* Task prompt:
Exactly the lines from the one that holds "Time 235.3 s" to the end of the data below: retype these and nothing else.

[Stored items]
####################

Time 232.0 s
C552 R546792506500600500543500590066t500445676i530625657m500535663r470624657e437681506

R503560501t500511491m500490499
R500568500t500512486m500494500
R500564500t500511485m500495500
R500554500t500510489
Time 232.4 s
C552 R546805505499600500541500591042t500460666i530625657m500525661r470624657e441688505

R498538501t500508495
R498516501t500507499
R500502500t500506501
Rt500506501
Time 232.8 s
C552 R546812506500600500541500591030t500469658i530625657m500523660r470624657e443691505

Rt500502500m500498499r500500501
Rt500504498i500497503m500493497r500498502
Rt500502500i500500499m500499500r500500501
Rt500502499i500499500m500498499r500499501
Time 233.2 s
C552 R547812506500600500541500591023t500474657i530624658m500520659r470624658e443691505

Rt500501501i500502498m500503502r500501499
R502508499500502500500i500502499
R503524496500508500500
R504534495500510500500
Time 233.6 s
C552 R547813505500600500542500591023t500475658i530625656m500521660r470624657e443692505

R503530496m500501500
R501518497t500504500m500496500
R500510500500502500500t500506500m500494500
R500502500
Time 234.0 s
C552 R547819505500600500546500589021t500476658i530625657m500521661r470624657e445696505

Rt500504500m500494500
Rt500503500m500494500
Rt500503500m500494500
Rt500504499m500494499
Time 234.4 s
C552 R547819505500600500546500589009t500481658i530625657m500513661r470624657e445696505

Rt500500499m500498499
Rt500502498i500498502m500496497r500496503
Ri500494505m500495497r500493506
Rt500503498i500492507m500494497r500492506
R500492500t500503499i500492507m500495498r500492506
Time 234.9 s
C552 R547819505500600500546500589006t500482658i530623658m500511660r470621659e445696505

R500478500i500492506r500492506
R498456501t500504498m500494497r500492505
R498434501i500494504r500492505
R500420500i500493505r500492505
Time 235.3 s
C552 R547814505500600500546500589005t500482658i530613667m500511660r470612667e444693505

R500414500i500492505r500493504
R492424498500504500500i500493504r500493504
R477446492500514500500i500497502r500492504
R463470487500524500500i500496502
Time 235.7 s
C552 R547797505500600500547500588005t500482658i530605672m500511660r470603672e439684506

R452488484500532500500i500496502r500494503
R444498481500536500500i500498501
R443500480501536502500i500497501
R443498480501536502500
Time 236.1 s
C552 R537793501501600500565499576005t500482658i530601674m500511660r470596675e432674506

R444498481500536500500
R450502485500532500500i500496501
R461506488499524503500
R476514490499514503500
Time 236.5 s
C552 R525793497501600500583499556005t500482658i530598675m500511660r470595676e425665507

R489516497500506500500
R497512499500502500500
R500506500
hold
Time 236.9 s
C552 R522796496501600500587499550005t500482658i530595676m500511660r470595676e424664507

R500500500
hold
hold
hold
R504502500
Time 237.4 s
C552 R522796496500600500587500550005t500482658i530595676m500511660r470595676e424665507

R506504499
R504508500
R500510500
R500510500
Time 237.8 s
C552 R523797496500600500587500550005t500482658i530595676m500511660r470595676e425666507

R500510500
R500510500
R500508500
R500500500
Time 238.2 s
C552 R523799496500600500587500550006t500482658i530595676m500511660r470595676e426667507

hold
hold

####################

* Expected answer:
Time 235.3 s
C552 R547814505500600500546500589005t500482658i530613667m500511660r470612667e444693505

R500414500i500492505r500493504
R492424498500504500500i500493504r500493504
R477446492500514500500i500497502r500492504
R463470487500524500500i500496502
Time 235.7 s
C552 R547797505500600500547500588005t500482658i530605672m500511660r470603672e439684506

R452488484500532500500i500496502r500494503
R444498481500536500500i500498501
R443500480501536502500i500497501
R443498480501536502500
Time 236.1 s
C552 R537793501501600500565499576005t500482658i530601674m500511660r470596675e432674506

R444498481500536500500
R450502485500532500500i500496501
R461506488499524503500
R476514490499514503500
Time 236.5 s
C552 R525793497501600500583499556005t500482658i530598675m500511660r470595676e425665507

R489516497500506500500
R497512499500502500500
R500506500
hold
Time 236.9 s
C552 R522796496501600500587499550005t500482658i530595676m500511660r470595676e424664507

R500500500
hold
hold
hold
R504502500
Time 237.4 s
C552 R522796496500600500587500550005t500482658i530595676m500511660r470595676e424665507

R506504499
R504508500
R500510500
R500510500
Time 237.8 s
C552 R523797496500600500587500550005t500482658i530595676m500511660r470595676e425666507

R500510500
R500510500
R500508500
R500500500
Time 238.2 s
C552 R523799496500600500587500550006t500482658i530595676m500511660r470595676e426667507

hold
hold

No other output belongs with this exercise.